Berikut analisis mendalam mengenai Undang-Undang (UU) No. 11 Tahun 1967 tentang Ketentuan-Ketentuan Pokok Pertambangan beserta konteks historis dan informasi kritis yang perlu diketahui:
Konteks Historis & Politik
-
Era Transisi Politik:
UU ini lahir pada awal pemerintahan Orde Baru (1967) di bawah Presiden Soeharto, menggantikan UU No. 37 Prp Tahun 1960 yang berlaku di era Sukarno. Orde Baru berfokus pada pemulihan ekonomi melalui eksploitasi sumber daya alam (SDA) dan investasi asing, terutama setelah krisis ekonomi dan hiperinflasi di akhir era Orde Lama. -
Paradigma Ekonomi:
UU ini mencerminkan kebijakan ekonomi terbuka untuk menarik investor asing di sektor pertambangan. Pertimbangan utamanya adalah mempercepat pembangunan nasional dengan memanfaatkan SDA sebagai tulang punggung ekonomi, sekaligus menjauhkan Indonesia dari pengaruh komunisme pasca-G30S 1965.
Substansi Krusial yang Perlu Dipahami
-
Dominasi Negara dengan Kemitraan Swasta:
- Pasal 1 menegaskan kekuasaan negara atas semua bahan galian, tetapi memberikan ruang bagi swasta (termasuk asing) melalui sistem Kuasa Pertambangan (KP).
- Ini menjadi dasar masuknya perusahaan asing seperti Freeport (tambang tembaga Papua, 1967) dan kontrak karya migas dengan ExxonMobil.
-
Klasifikasi Bahan Galian:
- Bahan galian dikategorikan sebagai strategis (nasional), vital (penting untuk hajat hidup), dan bukan strategis/vital. Klasifikasi ini menentukan tingkat kontrol pemerintah dan prioritas eksploitasi.
-
Sentralisasi Kewenangan:
Kewenangan pertambangan terpusat di pemerintah pusat (Menteri Pertambangan), minim peran daerah. Hal ini bertentangan dengan semangat otonomi daerah yang kemudian diatur dalam UU No. 32/2004.
Dampak & Kontroversi
-
Eksploitasi SDA Masif:
UU ini membuka pintu investasi asing besar-besaran, tetapi royalti dan manfaat ekonomi untuk negara relatif rendah. Contoh: Kontrak karya Freeport hanya memberi 1-3% royalti ke pemerintah Indonesia. -
Isu Lingkungan & Sosial:
Regulasi lingkungan belum diatur secara ketat, menyebabkan degradasi lingkungan (misal: limbah tailing Freeport) dan konflik dengan masyarakat adat. -
Ketimpangan Pengawasan:
Minimnya transparansi dalam pemberian KP memicu praktik KKN, termasuk kasus "mafia tambang" yang marak di era 1990-an.
Alasan Pencabutan & Relevansi Saat Ini
-
Dicabut oleh UU No. 4/2009 tentang Pertambangan Mineral dan Batubara:
- UU No. 11/1967 dianggap tidak lagi sesuai dengan prinsip tata kelola SDA berkelanjutan, otonomi daerah, dan keadilan sosial.
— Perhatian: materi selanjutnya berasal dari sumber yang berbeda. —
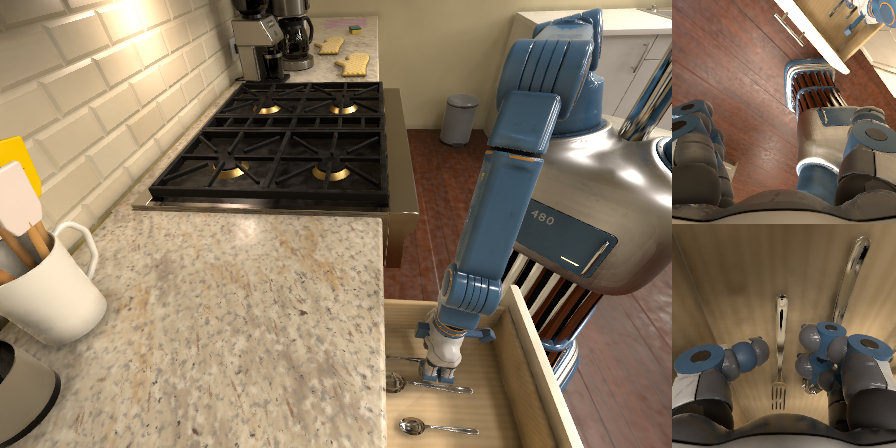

- UU No. 4/2009 memperkenalkan sistem Wilayah Izin Usaha Pertambangan (WIUP) dan mewajibkan pemurnian mineral di dalam negeri (downstreaming).
-
Warisan Hukum:
Meski tidak berlaku, UU No. 11/1967 menjadi fondasi kebijakan pertambangan modern Indonesia. Beberapa kontrak karya yang lahir dari UU ini (misal: Freeport) masih berlaku dengan negosiasi ulang.
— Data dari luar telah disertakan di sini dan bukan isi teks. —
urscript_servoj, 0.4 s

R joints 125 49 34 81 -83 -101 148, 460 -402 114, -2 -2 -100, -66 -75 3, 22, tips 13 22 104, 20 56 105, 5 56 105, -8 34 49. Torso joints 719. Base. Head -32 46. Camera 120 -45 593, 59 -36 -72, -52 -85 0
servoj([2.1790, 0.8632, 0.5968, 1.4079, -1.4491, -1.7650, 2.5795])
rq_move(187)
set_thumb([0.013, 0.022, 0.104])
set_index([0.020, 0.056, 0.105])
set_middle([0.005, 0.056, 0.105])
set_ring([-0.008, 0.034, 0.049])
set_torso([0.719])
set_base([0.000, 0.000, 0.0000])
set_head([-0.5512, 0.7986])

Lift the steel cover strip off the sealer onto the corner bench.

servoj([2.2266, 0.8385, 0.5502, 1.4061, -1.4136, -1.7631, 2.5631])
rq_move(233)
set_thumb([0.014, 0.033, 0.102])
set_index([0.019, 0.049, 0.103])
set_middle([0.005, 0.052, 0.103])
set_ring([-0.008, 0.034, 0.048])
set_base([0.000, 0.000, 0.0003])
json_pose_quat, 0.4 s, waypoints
Poin Kritis untuk Legal Practice
- Due Diligence: Dalam transaksi tambang, pastikan status hukum KP/Kontrak Karya peninggalan UU ini telah disesuaikan dengan UU No. 4/2009 dan perubahannya (UU No. 3/2020).
- Sengketa Lahan: Banyak kasus sengketa tanah tambang bermula dari pemberian KP era Orde Baru yang tidak melibatkan konsultasi publik.
- Aspek Lingkungan: Gunakan UU No. 32/2009 tentang Perlindungan dan Pengelolaan Lingkungan Hidup sebagai dasar gugatan atas kerusakan lingkungan dari aktivitas tambang masa lalu.
Semoga analisis ini memberikan perspektif holistik dalam menangani kasus terkait hukum pertambangan warisan UU No. 11/1967.